Burp! Tech Mahindra, AI and the metabolic rate of change
- Summary:
- AI requires organizational metabolism, but does the sector need winding like a new-born baby?
A few years ago, McKinsey developed a framework known as 'organizational metabolism' to assess an organization’s capacity to digest change and adapt to the market.
The idea has recently been extended by consultant Alicia Rule who has been talking about what she calls the metabolic rate of change on LinkedIn. The metaphor is used by her to frame diagnosis of some of the change fatigue organizations are suffering as they adopt AI. Symptoms of AI indigestion include decision fatigue and cognitive overload as initiatives mushroom but are never completed, pilots don’t scale and strategic documents are divorced from daily reality.
But how is technology evolving from a business “enabler” to become the very viscera of the enterprise and its strategy.
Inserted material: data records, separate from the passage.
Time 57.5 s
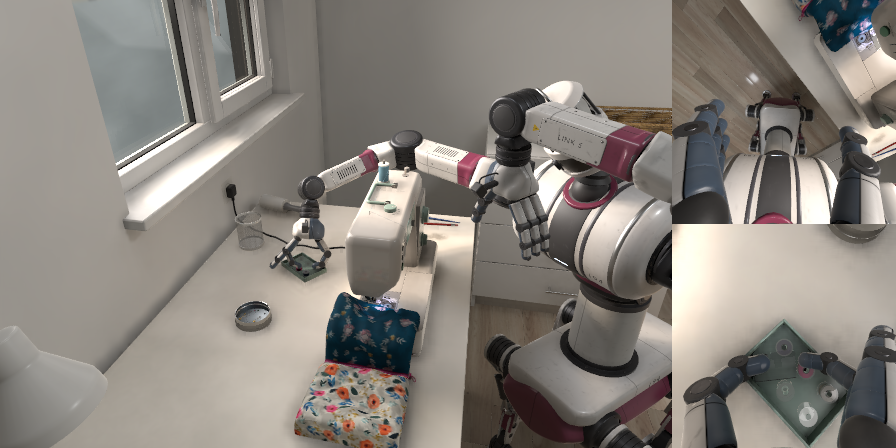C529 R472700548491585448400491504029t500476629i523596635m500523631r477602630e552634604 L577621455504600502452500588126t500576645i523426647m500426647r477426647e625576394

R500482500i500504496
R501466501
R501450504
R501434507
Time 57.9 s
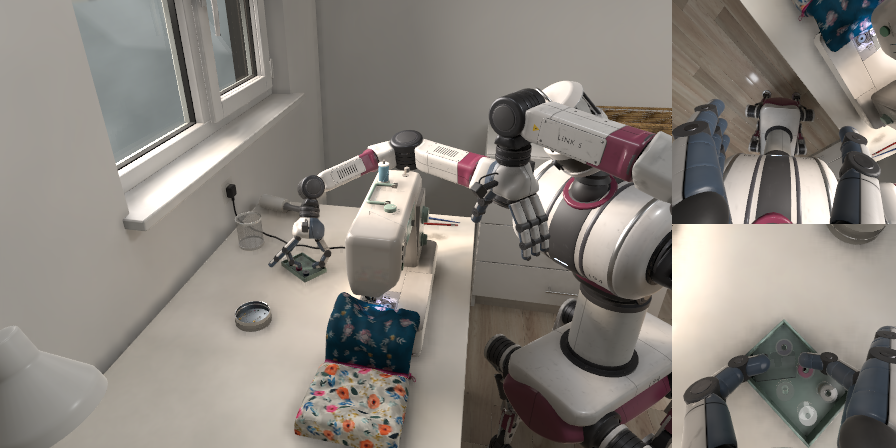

In the view of Harshul Asnani, Tech Mahindra’s President for Europe, AI is having its coming-of-age moment.Having moved through the hype cycle and overcome human fear, he is confident organisations are now poised to reach value realisation from the technology:
Organizations that are pulling ahead are redefining the way decisions are made and how accountability is distributed – it means a shift in organizational structure. AI requires organizational metabolism. Companies that stop thinking about what AI can do and instead start thinking what are we willing to let go? They will get ahead. Companies need to let go of the old way of functional workflows and old designs.
2026 is a moment of truth – you need a lot of nerve in leadership and should take the bull by the horns by redesigning the processes and the governance. Governance is a big performance metric for trust and regulatory readiness. Think of it less as a compliance overhaul and more as a competitive differentiator. We need leaders with the courage because we are at an inflection point.”
It might be thought that this is easier for smaller start-ups to achieve as opposed to large enterprises. Asnani disagrees, arguing that the largest enterprises will see a more profound impact, but this is less down to organizational size and more about the willingness to make the organizational changes. Examples of very large companies doing it successfully, according to Asnani, are the digital natives: Amazon, Netflix, Tesla and Revolut in UK. He believes they are able to move faster because their strategy is tied to their platforms.
However, he sees traditional companies also modernising to be able to digest AI. They include banks re-building on cloud-native platforms; telcos moving to provide autonomous networks; software defined auto manufacturers striving to make cars safer (such as Mahindra itself in India); as well as retailers using dynamic pricing and understanding customers better. He adds:
The C-Suite needs to look at this more from a business outcome perspective, technology is just available like electricity. We are working on 100 AI programs across the customer base. Of these ten percent have a roadmap with defined use cases; 20% have no clue and are in fear mode, not knowing where to start and may fall by the wayside because of this. We are thinking through use cases with them in non-mission critical areas. Around 70% are in the middle showing a bit of fear and a bit of optimism and are learning from the more advanced players. We are doing more consulting here working with them on first projects in supply chain or customer support.
Re-coining the SI role for AI
Evidently the system integrator community itself is living through the need to metabolise change, while assisting clients with the same challenge. Asnani observes that:
Tech services companies (SIs) need to pivot to become the backbone of enterprise AI adoption. We need to move from being implementers to orchestrators. We need to re-coin who we are...2025 will be the last financial year where the industry grows in lockstep with the number of people. Revenue will grow but BPO and software development will largely be delivered by agents/digital colleagues.
Asnani believes that clients are becoming far more receptive to contracts linked to outcomes so that pricing is not tied to transactions but rather to revenue share or gainshare. Tech Mahindra is pioneering some of these models with customers.
The contractual shift is required because the nature of the work is changing as SIs are building agents and a new ecosystem of partners for accelerated value creation. Asnani expands:
In the past we did not charge customers for us to train humans, with agents we are charging to build and train them, but once they are fully deployed there is no charge. In this way we are bringing the automation and productivity to bring down the customer’s cost.
SIs need to pivot quickly because the traditional ways of working are going. Once AI is adopted at scale the technology intensity of every company will shift from an average of four percent revenue spend to 15-20% of revenue spend and so we need to follow the money, which requires a mindset change and organizational metabolism.
My take
From the discussions I am having with SIs and consultants, it is clear that these players have a big role to play in helping many enterprises create value from their adoption of AI. They are required to support change management and, with apologies to McKinsey and the straining metabolic metaphor, helping to 'burp' the enterprise struggling with new-born AI indigestion. They are pivoting to become the independent experts bringing together humans and digital agents, rethinking workflows and governance, as well as orchestrating the SaaS agents heading into the enterprise this year and next from all our favored software vendors.